Could Super-Apps Save Operator Profits?

Nobody doubts that network operators are looking for new revenue sources. Even the operators themselves doubt that there’s much consensus on what sources might be credible. An idea that’s floated around both operators and OTTs is what a recent Light Reading article refers to as a “super app”. Patterned after the WeChat app in China, a super app would presumably be a kind of universal portal, a one-stop shop for a lot of activities. Since portals are a strategy operators have favored for other reasons, might this be an example of a new opportunity?

Operator portals emerged, at least into my personal visibility, over a decade ago, as operators looked for a way of reducing the need for customers to interact with operator representatives for things like routine service changes and (increasingly) customer support. In terms of service changes, portals have been generally successful, but both operators and customers have been less excited by the customer support dimension. Few operators have really even looked at extending their portal into super-app territory.

What’s the difference? Portals are designed to support user interaction with a company’s own services/products. What’s behind the super-app concept is the theory that by expanding the portal to supply access to other services and sites, the portal becomes more valuable and the customer is encouraged to use it, thus increasing engagement with the portal provider.

The first and most obvious question about the viability of the super-app opportunity for network operators is whether “increasing engagement” is useful. If you’re a Google or a Meta or a Microsoft, it’s easy to see how being a window into your customer’s world would give you a competitive advantage. Knowing what a user is doing online is inherently valuable, after all, providing that you can leverage that knowledge, which all OTTs are surely able to do. But what about operators?

There is considerable regulatory and consumer concern about having an ISP “see” traffic. Many worry to the extent that they’ll use a different DNS service just so that the operator can’t see their requests for website IP address access. People use VPNs to hide their traffic. Given that, would they accept an operator’s portal? How long do you think it would take for someone to publish a story about the risk to privacy?

This doesn’t mean that a super-app strategy would be bad, though, just that it might be harder for a network operator to make it good. If OTTs have it easier, that would mean that competing with them to create a super-app would be an uphill fight, unless there was something an operator could leverage. Is there? To answer that, look at the cable players like Comcast.

Comcast has a sort-of-super-app already. It has an ecosystem of services built around the video Xfinity property. It adds security and other optional features too. Clearly an ISP can be a super-app player, but most operators don’t have a strong video story to build on/around. In the US, AT&T tried and ended up spinning out its content stuff. Verizon never really tried, though it did resell streaming video. There may be a signal here; cable companies (because they were originally built on video and evolved to broadband) have an easier super-app play than telcos, because they really started with broadband. The implication is that if you aren’t a content player out of the box, you have little chance of buying or building yourself into the space.

Could security be a play? Certainly in the business space, but operator attempts to sell consumer security services have met with only limited success. There are some indications that today’s ransomware world could introduce an opportunity, but how would the operator really play in ransomware detection?
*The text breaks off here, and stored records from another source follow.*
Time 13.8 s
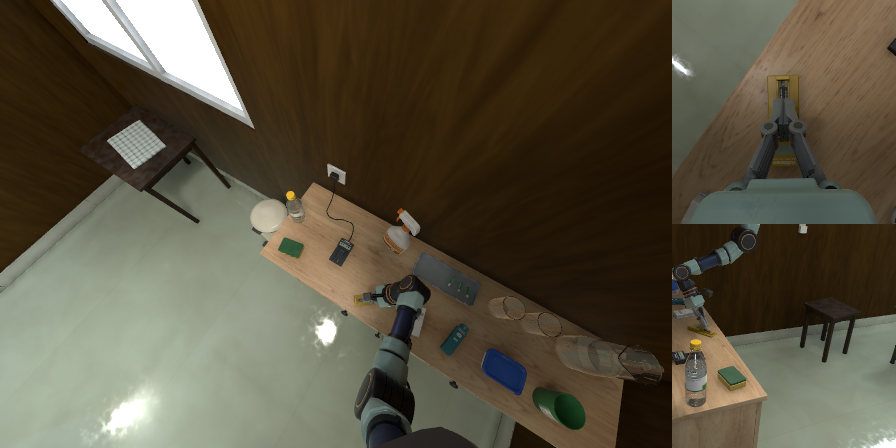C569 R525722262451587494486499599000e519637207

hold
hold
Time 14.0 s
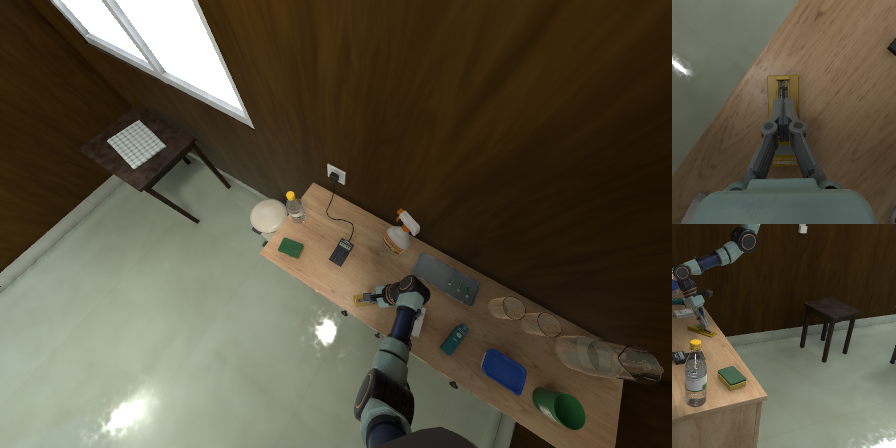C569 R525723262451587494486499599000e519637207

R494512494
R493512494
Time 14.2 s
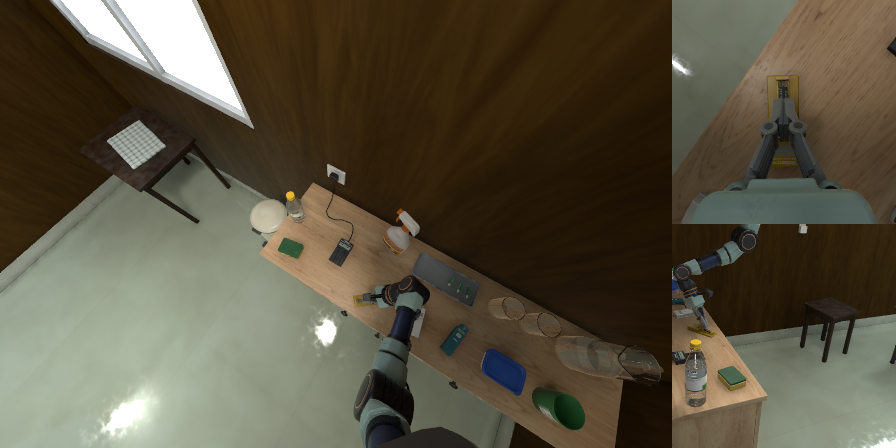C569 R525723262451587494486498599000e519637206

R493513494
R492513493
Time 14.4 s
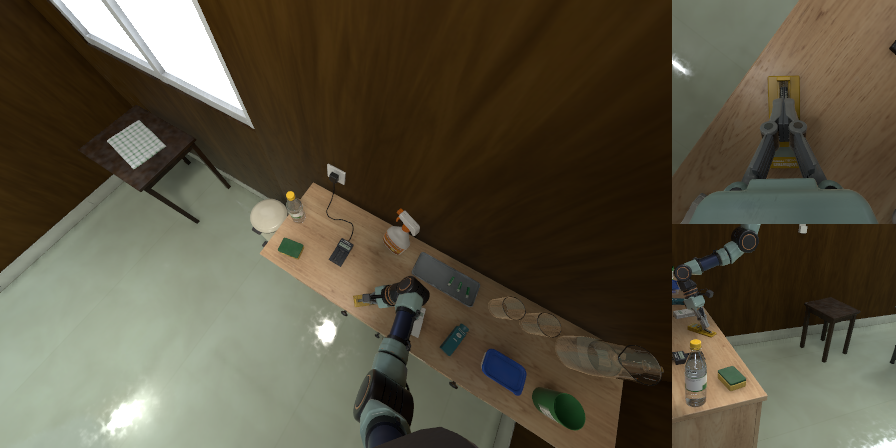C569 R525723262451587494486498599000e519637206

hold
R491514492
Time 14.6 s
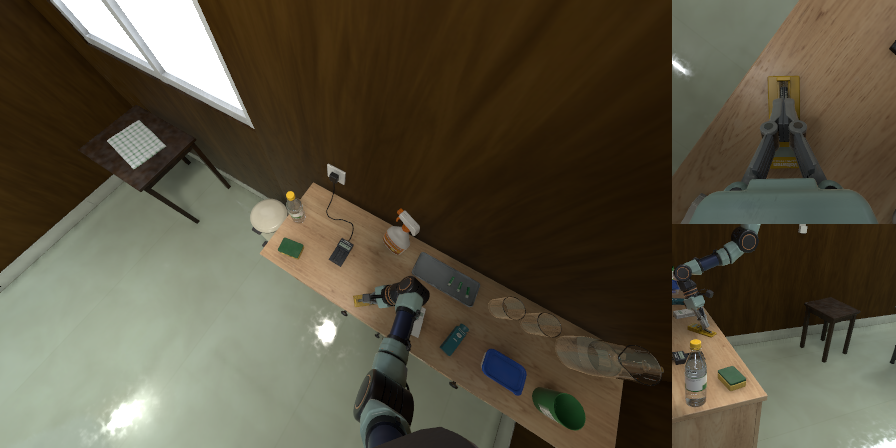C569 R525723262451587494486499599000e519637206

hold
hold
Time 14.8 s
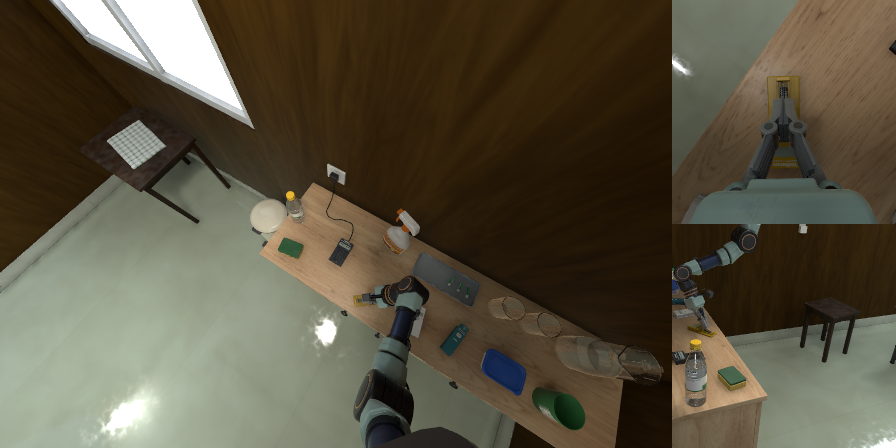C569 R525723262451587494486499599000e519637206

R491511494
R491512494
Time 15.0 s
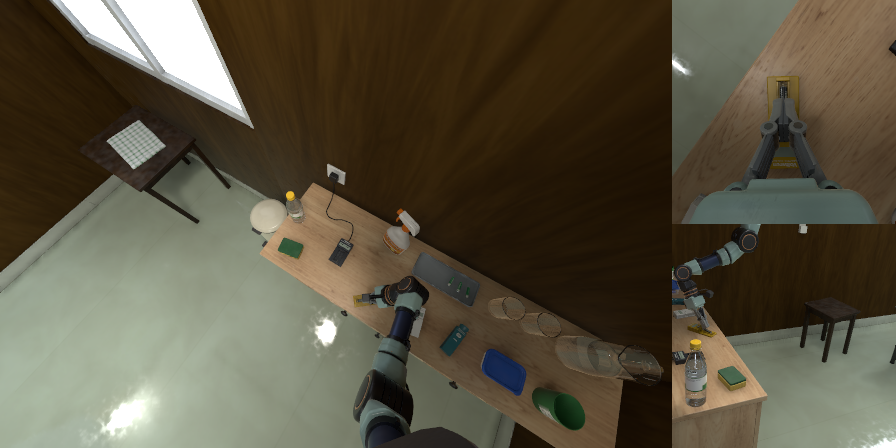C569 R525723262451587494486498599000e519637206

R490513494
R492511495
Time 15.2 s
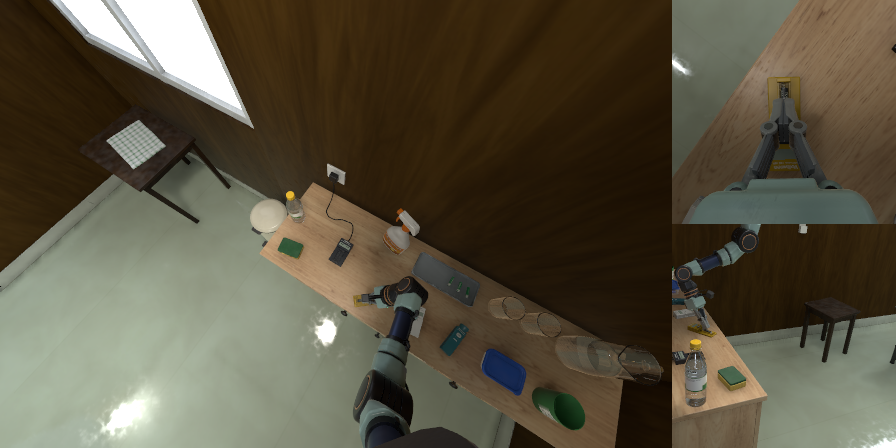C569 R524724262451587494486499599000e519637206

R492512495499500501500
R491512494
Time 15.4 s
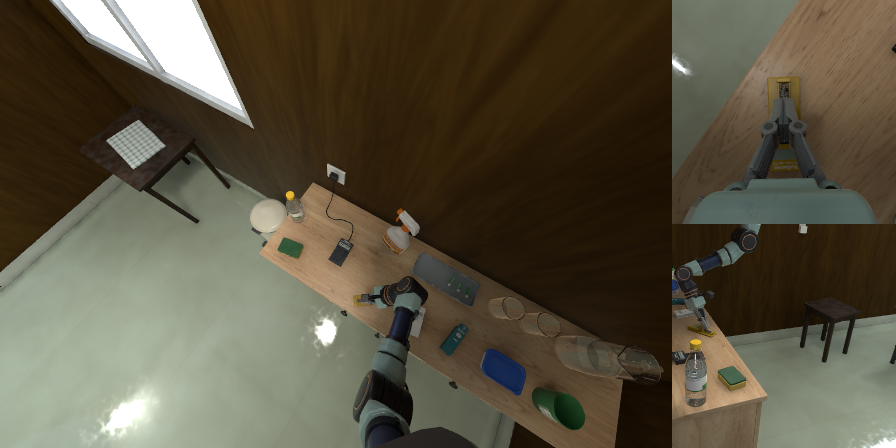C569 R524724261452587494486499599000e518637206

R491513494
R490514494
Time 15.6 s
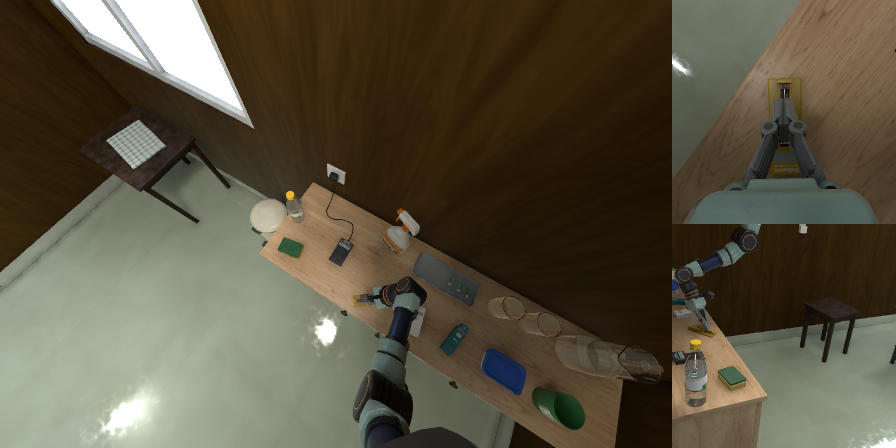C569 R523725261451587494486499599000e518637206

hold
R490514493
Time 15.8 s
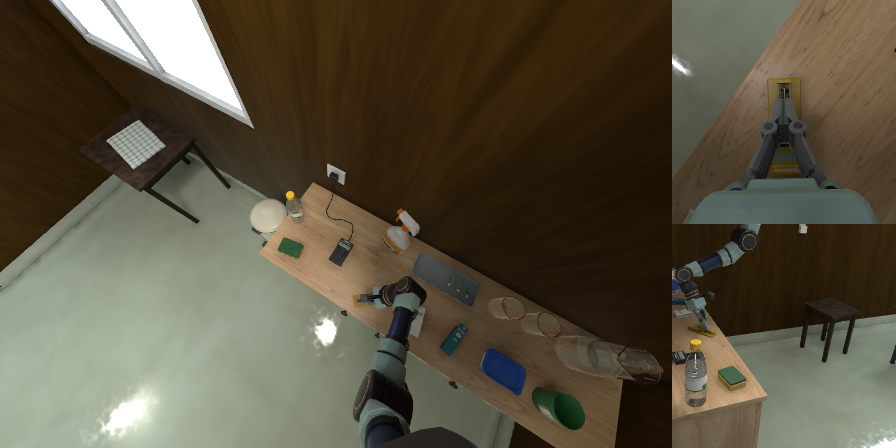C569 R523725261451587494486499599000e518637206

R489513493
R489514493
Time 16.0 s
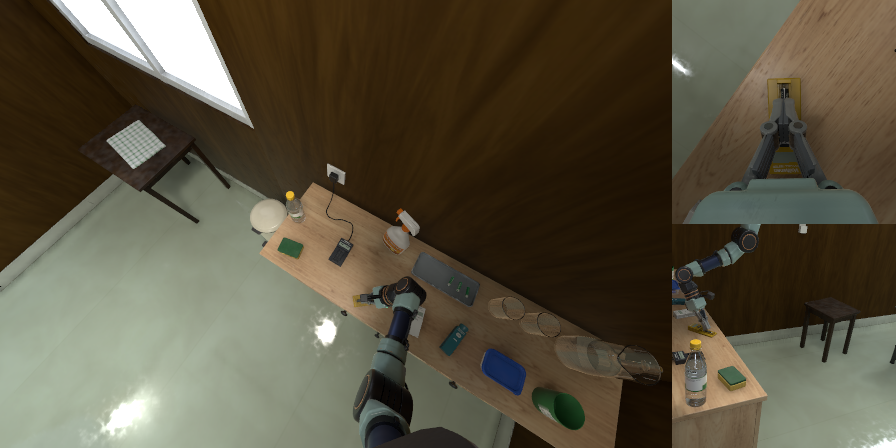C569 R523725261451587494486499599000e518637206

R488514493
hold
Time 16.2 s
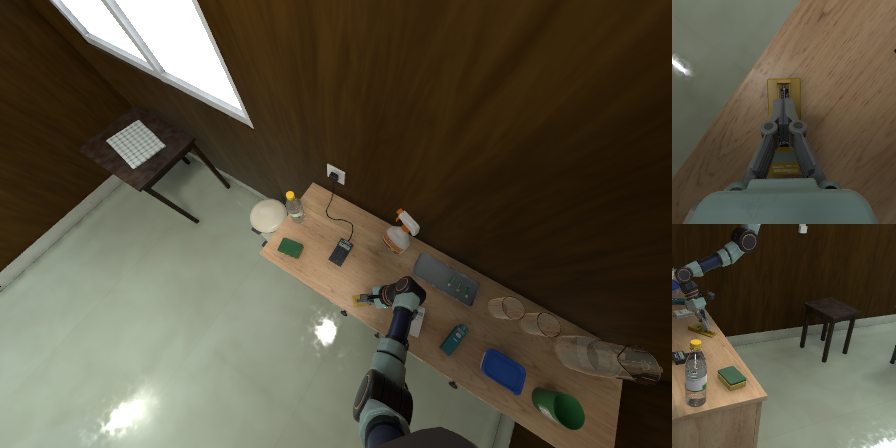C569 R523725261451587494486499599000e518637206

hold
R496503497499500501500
That would almost surely mean getting into the secure email business, which is another space that’s seen only limited successes.

Home monitoring was another initiative that some operators tried, but here again the service has had only limited traction. The problem with monitoring is that there’s installation involved, and most operators have a higher unit cost of outside support labor than competing security companies. Could operators send the consumer something for self-install? Again, there are already players who do that, including both Amazon and Google.

As interesting as I think super-app revenue might be, and as interested as operators might be in securing some, I think the simple truth is that it’s too late. Operators were at one time touching their customers in a real sense. You had installers, outside plant people. To manage the decline in revenue per bit, operators initiated operations cost management practices, many of which focused on getting rid of those field people. It might have been smarter to have figured out what else could be done with them, but they’re gone now and it’s too late.

Is there no hope? The only thing I can think of at this point is to build on the support-portal concept. A network connection is a user’s window on the world, but also the world’s window into the user’s facility. A lot of diagnostic work could be done by an operator, on the network connection the operator provides (which is a big part of their current portal thinking), on the local network, and even on network devices. However, this sort of thing has minimal chance of generating significant consumer revenue, and consumers are the source of bucks that operators need to tap.

Which likely means that operators have waited too long to make a go of the super-app concept. That’s the downside of their reluctance to move beyond connectivity services, even in the face of what should have been a stark reality back in the ‘90s. When a “service” like Internet access emerges, it creates what’s in effect a more generalized dialtone. Other services can then ride on it, and that shifts the provider of the access service to one of providing an underlying and largely invisible pipe. People pay for services they recognize.

This is why I think AT&T is smart in thinking about what sort of facilitating features they could add. If you don’t want to climb the value stack all the way to the retail summit, then you need to at least get yourself to base camp.